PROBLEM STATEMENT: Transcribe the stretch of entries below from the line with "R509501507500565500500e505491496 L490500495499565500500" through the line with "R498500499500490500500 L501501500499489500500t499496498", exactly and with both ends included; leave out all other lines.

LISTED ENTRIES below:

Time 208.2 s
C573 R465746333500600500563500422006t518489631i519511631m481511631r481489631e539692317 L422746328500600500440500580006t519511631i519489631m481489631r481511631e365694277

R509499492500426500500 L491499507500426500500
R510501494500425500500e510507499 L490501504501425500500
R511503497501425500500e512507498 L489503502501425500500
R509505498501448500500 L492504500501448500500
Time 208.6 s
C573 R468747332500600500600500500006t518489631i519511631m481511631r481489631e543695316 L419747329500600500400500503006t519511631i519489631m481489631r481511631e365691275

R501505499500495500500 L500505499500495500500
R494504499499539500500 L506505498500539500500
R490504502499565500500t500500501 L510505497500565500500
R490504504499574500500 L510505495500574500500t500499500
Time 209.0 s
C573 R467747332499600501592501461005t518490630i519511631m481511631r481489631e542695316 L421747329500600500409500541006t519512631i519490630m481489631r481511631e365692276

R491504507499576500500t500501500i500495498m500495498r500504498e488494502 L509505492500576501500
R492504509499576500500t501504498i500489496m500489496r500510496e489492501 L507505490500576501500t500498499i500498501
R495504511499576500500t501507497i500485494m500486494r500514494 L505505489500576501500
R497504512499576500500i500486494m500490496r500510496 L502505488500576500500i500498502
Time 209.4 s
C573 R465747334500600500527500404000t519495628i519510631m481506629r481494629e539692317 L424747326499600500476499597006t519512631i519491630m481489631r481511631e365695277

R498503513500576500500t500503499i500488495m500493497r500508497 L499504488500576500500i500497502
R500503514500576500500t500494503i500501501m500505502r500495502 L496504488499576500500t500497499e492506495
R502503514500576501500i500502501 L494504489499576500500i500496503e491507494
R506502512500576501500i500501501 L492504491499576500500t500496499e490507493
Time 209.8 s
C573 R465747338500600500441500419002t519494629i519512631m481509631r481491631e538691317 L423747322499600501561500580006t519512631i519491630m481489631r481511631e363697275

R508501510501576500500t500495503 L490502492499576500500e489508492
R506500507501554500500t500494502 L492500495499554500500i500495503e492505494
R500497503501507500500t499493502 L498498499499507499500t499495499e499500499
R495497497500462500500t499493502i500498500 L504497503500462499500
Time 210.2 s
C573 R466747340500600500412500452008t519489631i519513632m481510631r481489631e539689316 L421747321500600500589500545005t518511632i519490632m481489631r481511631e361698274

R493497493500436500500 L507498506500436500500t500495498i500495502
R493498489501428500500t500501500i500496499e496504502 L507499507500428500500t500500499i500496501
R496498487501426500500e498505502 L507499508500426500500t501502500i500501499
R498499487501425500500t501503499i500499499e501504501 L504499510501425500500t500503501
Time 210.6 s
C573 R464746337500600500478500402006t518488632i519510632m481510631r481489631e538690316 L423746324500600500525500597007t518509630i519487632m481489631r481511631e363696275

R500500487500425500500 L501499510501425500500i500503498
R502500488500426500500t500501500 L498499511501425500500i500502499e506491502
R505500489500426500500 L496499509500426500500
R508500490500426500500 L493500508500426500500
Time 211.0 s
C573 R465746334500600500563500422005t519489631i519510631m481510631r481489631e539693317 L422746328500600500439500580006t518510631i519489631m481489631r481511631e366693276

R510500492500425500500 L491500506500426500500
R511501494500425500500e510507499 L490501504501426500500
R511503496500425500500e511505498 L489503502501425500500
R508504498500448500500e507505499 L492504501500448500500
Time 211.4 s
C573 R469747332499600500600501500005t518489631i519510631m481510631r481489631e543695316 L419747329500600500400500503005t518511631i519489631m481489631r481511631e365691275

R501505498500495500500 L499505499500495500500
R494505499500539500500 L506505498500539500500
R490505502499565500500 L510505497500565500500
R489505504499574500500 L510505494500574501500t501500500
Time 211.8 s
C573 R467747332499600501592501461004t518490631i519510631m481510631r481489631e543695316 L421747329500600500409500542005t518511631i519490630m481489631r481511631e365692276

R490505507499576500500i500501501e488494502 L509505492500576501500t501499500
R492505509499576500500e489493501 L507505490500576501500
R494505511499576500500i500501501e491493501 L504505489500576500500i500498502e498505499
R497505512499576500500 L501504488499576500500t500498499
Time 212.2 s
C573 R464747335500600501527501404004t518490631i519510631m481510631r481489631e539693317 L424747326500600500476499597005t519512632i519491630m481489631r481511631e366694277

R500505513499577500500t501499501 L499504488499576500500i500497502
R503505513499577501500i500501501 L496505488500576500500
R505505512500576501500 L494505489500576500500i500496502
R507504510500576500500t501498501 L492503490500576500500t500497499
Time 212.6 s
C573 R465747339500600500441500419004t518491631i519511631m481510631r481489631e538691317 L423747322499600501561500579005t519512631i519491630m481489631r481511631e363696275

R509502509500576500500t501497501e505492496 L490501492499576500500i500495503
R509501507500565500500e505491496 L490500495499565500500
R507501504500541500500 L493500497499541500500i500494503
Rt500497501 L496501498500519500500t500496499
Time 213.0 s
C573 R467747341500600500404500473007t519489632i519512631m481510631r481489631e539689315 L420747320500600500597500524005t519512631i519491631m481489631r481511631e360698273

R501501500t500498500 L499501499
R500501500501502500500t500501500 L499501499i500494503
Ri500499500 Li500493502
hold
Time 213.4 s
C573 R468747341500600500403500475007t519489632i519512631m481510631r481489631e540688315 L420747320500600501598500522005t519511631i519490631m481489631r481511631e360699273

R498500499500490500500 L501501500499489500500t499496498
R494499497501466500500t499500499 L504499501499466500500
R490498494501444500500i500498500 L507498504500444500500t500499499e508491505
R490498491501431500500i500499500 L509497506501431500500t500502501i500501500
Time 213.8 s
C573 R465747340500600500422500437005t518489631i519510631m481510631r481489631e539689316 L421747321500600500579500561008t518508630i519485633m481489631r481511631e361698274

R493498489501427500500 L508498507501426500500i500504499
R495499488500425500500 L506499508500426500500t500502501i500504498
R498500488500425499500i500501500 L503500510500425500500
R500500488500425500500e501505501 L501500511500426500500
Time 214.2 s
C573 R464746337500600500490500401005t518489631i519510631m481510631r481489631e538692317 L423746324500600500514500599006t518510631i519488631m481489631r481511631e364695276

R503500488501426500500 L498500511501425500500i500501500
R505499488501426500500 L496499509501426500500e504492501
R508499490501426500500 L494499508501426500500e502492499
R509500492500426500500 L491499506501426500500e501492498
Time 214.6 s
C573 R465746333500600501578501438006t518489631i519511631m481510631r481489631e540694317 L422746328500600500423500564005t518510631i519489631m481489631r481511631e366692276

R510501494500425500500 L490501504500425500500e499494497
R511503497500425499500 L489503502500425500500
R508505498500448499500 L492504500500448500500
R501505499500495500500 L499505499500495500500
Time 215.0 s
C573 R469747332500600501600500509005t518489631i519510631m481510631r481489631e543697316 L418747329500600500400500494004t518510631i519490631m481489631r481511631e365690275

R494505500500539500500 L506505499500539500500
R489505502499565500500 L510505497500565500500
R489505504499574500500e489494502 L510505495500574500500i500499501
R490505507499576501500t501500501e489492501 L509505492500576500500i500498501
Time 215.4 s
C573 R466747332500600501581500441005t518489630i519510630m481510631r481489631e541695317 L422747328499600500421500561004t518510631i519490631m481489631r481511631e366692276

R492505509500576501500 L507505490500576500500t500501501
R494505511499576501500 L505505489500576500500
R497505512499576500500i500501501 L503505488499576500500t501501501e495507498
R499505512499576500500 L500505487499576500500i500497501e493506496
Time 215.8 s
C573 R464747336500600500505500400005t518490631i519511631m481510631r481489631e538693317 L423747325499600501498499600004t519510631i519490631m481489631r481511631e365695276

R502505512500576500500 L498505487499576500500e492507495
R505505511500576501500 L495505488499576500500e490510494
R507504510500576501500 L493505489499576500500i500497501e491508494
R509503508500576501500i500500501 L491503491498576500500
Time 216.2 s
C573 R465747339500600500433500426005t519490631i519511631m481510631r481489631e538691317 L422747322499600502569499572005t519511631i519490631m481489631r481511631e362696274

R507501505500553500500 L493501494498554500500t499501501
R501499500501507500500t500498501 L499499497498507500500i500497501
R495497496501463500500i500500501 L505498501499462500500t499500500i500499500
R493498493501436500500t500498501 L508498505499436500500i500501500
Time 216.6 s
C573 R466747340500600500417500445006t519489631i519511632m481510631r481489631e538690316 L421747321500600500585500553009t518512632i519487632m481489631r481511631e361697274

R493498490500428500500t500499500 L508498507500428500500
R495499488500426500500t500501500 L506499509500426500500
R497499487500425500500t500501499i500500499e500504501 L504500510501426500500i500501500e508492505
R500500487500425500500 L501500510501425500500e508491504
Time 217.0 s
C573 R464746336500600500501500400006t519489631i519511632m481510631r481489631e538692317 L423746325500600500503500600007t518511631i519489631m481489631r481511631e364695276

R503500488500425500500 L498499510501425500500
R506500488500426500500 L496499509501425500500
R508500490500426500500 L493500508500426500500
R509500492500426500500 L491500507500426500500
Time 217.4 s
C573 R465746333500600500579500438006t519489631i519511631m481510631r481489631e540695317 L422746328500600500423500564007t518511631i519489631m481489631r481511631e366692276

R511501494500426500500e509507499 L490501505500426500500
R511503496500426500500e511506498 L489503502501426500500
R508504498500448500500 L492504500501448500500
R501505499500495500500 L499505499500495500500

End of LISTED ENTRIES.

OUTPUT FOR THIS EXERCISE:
R509501507500565500500e505491496 L490500495499565500500
R507501504500541500500 L493500497499541500500i500494503
Rt500497501 L496501498500519500500t500496499
Time 213.0 s
C573 R467747341500600500404500473007t519489632i519512631m481510631r481489631e539689315 L420747320500600500597500524005t519512631i519491631m481489631r481511631e360698273

R501501500t500498500 L499501499
R500501500501502500500t500501500 L499501499i500494503
Ri500499500 Li500493502
hold
Time 213.4 s
C573 R468747341500600500403500475007t519489632i519512631m481510631r481489631e540688315 L420747320500600501598500522005t519511631i519490631m481489631r481511631e360699273

R498500499500490500500 L501501500499489500500t499496498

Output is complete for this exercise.